Have you considered letting MySQL do the hard work? There is LOAD DATA INFILE, which supports dealing with CSV files:
LOAD DATA INFILE 'data.txt' INTO TABLE tbl_name
FIELDS TERMINATED BY ',' ENCLOSED BY '"'
LINES TERMINATED BY '\n';
If the file is not quite in the right shape to be imported right to the target table, you can either use PHP to transform it beforehand, or LOAD it into a "staging" table and let MySQL handle the necessary transformation — whichever is faster and more convenient.
As an additional option, there seems to be a possibility to run MySQL queries asynchronously through the MySQL Native Driver for PHP (MYSQLND). Maybe you can explore that option as well. It would enable you to retain snappy UI performance.
If you're doing a lot of inserts, are you doing bulk inserts? i.e. like this:
INSERT INTO table (col1 col2) VALUES (val1a, val2a), (val1b, val2b), (....
That will dramatically speed up inserts.
Another thing you can do is disable indexing while you make the changes, then let it rebuild the indexes in one go when you're finished.
A bit more detail about what you're doing and you might get more ideas
The PEAR has a package called Benchmark has a Benchmark_Profiler class that can help you find the slowest section of your code so you can optimize.
We had a feature like that in a big application.
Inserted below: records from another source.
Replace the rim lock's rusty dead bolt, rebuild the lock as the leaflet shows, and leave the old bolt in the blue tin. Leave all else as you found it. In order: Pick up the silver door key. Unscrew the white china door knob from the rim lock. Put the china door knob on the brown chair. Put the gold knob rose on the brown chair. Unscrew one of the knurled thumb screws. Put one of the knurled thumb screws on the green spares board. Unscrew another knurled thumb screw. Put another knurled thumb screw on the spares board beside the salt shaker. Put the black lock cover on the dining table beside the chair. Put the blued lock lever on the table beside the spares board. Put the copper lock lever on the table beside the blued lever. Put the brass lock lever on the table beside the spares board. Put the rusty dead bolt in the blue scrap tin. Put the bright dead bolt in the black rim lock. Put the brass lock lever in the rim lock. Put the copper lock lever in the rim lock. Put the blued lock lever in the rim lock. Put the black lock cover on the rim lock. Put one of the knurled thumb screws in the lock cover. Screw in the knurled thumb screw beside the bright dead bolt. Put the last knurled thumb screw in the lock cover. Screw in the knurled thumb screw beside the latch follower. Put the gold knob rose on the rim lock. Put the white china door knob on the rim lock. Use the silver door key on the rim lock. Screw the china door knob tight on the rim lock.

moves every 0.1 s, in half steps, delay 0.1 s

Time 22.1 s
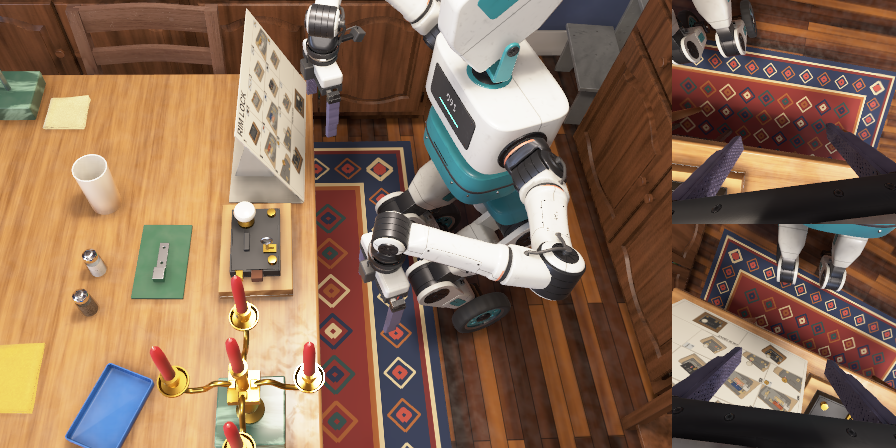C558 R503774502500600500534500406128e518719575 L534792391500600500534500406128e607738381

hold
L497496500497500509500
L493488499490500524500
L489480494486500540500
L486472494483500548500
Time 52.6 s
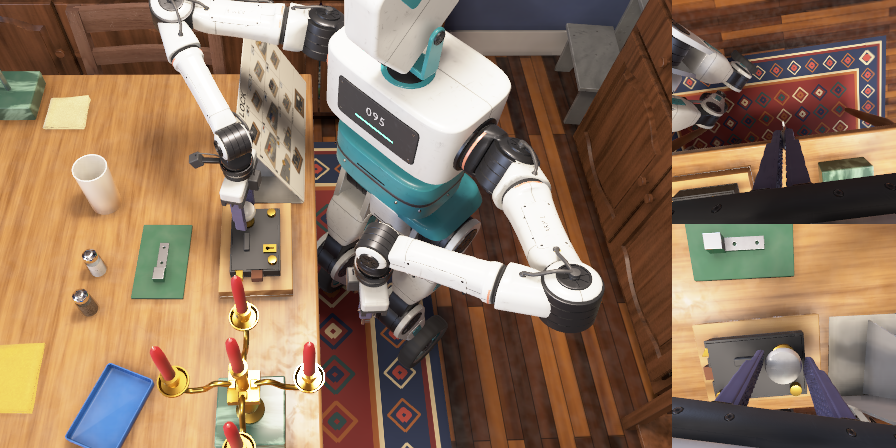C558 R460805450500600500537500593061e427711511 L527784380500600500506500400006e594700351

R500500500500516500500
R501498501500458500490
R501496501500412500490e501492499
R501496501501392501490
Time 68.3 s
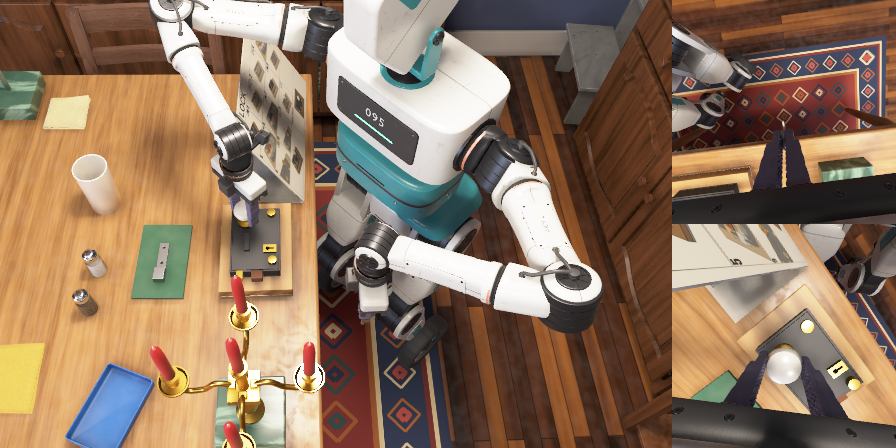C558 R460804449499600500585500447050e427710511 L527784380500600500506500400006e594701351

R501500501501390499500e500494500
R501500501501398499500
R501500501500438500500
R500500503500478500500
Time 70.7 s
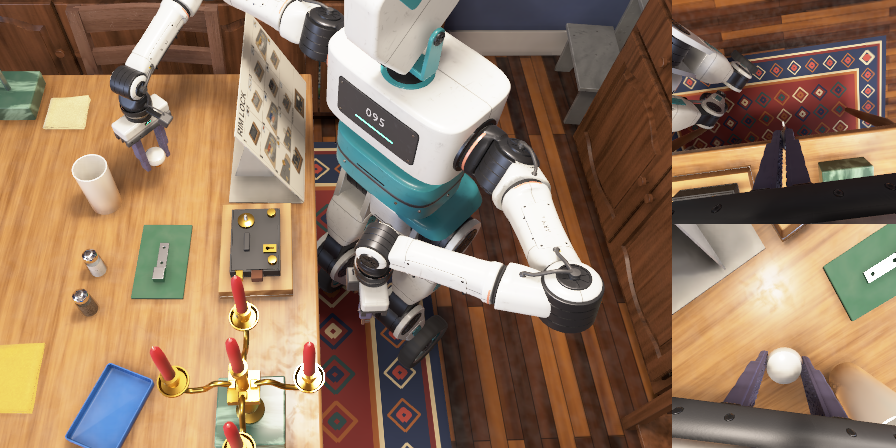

We had the issue of inserting millions of rows from a csv into a table with 9 indexes. After lots of refactoring we found the ideal way to insert the data was to load it into a [temporary] table with the mysql LOAD DATA INFILE command, do the transformations there and copy the result with multiple insert queries into the actual table (INSERT INTO ... SELECT FROM) processing only 50k lines or so with each query (which performed better than issuing a single insert but YMMV).
I cant do it with cron, coz this is under user control, A user click process buttons and later on can check logs to see process status
When the user presses said button, set a flag in a table in the database. Then have your cron job check for this flag. If it's there, start processing, otherwise don't. I applicable, you could use the same table to post some kind of status update (eg. xx% done), so the user has some feedback about the progress.